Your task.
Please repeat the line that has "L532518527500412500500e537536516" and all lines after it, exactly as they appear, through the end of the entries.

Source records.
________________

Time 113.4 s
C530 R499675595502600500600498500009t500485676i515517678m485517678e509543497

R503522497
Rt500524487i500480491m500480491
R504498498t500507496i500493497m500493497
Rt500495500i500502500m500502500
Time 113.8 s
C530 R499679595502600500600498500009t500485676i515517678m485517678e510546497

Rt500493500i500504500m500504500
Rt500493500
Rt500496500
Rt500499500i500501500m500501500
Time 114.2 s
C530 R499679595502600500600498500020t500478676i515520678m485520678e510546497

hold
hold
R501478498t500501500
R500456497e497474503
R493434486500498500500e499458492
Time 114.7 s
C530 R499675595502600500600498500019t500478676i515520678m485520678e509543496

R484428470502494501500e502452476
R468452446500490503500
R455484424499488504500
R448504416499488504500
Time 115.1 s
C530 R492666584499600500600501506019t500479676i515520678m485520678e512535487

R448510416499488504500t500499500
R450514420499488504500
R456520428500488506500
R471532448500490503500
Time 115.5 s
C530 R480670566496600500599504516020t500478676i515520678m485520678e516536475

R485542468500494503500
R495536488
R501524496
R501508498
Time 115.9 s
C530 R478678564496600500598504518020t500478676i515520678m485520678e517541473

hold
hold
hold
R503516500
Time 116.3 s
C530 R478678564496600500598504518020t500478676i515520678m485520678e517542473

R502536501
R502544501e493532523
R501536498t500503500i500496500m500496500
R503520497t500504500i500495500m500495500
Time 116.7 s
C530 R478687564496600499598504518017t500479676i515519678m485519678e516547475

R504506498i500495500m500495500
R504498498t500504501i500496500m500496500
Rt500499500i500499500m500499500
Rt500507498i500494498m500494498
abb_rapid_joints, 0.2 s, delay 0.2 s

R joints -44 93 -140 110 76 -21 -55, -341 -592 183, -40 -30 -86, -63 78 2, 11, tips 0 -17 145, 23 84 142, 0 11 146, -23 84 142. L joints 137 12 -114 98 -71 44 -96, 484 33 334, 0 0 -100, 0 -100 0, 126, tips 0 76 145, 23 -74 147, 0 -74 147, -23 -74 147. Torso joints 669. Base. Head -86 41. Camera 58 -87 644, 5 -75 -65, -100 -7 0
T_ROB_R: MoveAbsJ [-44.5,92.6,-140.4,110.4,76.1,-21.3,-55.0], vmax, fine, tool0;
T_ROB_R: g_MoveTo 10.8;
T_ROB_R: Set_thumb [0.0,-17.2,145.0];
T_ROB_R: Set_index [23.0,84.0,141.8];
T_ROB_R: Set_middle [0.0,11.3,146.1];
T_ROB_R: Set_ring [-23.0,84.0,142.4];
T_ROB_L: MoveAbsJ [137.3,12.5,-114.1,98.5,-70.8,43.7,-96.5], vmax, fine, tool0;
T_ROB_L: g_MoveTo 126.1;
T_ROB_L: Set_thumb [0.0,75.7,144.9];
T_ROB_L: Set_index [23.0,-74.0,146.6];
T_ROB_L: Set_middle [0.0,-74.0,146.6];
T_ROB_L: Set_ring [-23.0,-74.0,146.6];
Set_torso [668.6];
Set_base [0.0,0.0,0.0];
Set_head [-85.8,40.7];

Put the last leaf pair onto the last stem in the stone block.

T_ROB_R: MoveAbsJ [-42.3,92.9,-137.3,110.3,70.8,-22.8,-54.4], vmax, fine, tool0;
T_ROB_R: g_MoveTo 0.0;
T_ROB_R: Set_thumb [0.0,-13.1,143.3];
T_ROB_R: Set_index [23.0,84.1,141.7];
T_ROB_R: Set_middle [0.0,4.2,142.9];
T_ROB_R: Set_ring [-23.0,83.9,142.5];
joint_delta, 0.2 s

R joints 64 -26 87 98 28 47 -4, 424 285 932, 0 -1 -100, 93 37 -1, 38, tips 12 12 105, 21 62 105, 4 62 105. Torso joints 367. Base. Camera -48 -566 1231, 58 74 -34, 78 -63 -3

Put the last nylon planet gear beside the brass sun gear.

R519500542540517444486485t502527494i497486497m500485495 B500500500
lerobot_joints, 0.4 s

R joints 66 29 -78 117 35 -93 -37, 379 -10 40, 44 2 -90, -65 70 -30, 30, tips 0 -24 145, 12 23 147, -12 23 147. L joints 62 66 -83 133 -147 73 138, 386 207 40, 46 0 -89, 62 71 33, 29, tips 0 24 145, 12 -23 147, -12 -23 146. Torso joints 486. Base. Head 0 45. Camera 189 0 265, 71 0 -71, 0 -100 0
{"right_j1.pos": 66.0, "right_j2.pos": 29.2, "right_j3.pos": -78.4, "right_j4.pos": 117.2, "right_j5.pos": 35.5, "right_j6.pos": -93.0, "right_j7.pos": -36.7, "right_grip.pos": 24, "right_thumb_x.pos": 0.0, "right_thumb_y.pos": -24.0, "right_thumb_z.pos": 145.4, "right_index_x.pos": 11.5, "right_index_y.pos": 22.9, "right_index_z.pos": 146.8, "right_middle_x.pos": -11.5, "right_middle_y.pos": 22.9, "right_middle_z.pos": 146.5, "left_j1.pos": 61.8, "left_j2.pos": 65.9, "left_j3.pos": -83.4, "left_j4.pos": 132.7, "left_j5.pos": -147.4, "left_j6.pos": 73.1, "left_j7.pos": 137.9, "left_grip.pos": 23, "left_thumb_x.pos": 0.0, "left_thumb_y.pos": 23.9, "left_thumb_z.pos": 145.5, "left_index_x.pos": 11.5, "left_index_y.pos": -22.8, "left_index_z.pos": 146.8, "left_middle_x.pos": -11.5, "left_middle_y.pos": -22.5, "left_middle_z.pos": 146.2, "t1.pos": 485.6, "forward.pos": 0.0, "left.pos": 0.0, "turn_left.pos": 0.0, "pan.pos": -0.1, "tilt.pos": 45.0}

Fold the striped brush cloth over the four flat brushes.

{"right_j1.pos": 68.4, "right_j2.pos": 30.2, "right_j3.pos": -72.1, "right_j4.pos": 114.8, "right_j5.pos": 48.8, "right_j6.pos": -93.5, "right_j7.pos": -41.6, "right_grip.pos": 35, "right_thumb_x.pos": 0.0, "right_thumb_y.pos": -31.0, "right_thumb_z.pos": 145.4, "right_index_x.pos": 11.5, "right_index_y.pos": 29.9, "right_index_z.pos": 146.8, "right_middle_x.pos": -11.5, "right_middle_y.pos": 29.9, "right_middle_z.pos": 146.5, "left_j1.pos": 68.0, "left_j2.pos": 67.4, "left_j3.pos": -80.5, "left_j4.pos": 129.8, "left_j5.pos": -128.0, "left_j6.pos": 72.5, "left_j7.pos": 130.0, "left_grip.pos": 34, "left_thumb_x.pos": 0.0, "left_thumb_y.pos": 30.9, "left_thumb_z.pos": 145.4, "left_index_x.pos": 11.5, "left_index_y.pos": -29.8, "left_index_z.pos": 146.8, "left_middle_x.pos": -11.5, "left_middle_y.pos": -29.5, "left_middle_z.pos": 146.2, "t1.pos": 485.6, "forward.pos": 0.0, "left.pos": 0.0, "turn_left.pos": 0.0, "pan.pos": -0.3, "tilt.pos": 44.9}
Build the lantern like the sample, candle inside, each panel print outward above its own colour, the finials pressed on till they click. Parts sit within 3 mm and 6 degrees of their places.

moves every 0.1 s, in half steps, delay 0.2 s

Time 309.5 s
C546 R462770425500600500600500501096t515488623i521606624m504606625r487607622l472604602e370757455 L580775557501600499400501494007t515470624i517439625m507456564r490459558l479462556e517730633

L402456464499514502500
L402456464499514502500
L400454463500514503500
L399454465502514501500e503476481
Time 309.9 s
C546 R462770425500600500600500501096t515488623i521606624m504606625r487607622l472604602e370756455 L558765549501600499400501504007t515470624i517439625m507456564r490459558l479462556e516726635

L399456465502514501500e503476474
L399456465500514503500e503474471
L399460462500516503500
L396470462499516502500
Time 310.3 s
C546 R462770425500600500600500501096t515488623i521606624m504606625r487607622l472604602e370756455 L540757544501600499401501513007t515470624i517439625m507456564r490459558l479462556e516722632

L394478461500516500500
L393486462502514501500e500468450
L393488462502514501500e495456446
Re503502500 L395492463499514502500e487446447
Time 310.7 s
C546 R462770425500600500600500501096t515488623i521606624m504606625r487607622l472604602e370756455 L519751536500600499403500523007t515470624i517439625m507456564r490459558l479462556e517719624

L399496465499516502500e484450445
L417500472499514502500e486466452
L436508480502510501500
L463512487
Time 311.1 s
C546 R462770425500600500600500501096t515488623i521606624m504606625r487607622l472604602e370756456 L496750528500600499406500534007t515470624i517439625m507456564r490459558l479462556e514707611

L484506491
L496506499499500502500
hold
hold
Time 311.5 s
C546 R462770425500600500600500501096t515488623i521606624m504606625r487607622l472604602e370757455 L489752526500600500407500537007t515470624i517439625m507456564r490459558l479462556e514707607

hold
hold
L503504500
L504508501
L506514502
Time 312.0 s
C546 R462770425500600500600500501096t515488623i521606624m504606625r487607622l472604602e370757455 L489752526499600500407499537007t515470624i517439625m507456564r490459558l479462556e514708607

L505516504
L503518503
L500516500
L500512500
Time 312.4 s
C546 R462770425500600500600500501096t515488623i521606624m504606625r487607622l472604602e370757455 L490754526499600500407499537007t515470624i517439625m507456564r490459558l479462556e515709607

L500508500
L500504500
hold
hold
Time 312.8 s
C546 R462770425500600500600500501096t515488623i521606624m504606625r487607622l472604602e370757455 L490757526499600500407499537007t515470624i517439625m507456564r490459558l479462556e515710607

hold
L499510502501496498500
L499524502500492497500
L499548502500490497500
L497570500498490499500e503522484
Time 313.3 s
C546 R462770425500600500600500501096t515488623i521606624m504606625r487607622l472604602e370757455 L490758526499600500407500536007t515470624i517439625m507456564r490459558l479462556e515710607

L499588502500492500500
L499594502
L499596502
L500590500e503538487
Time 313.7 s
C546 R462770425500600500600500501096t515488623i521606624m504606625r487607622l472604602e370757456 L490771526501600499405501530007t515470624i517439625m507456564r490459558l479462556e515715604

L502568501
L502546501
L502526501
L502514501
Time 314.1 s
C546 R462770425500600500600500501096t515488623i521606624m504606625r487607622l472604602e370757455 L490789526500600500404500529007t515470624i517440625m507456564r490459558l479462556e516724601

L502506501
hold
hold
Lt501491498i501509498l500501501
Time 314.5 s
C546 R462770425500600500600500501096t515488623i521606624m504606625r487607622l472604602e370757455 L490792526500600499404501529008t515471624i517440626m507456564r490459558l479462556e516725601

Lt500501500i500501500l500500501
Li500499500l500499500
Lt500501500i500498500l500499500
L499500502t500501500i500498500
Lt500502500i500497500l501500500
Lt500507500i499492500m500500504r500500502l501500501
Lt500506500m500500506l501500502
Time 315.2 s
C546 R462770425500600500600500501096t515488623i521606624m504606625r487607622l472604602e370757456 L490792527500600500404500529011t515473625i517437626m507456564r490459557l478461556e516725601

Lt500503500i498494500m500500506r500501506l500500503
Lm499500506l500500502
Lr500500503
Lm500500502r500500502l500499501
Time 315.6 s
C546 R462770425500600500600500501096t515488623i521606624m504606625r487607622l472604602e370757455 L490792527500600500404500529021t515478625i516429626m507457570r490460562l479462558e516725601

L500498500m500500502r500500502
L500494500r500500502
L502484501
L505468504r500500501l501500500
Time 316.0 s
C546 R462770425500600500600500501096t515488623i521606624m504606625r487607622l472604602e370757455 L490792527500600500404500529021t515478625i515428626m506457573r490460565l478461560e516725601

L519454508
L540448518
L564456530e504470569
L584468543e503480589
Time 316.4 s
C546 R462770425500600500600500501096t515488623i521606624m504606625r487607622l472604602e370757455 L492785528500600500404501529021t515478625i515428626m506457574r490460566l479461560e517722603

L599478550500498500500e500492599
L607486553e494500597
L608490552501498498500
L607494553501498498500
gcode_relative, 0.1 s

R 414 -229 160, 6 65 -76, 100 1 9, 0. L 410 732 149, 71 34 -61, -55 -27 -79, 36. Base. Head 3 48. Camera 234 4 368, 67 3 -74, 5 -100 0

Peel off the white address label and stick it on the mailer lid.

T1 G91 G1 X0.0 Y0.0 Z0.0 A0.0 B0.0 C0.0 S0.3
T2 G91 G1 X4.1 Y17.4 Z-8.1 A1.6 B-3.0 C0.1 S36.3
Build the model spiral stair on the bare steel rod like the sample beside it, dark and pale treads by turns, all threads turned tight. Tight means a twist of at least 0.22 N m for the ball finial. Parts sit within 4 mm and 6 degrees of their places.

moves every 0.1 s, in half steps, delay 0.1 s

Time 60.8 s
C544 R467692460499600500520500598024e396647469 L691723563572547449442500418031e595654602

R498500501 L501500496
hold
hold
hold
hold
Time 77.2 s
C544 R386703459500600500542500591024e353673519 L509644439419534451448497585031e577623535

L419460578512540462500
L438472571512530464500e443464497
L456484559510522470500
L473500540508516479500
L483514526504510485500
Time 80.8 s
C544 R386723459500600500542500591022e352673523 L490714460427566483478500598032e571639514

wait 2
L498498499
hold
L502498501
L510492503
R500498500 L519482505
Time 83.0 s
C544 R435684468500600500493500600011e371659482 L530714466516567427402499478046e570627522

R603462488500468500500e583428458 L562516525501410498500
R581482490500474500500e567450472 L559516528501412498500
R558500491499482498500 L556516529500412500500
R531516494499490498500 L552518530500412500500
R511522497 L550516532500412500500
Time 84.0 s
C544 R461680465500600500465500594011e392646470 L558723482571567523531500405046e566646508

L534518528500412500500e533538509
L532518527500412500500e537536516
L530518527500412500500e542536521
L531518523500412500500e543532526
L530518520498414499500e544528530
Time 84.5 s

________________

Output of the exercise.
L532518527500412500500e537536516
L530518527500412500500e542536521
L531518523500412500500e543532526
L530518520498414499500e544528530
Time 84.5 s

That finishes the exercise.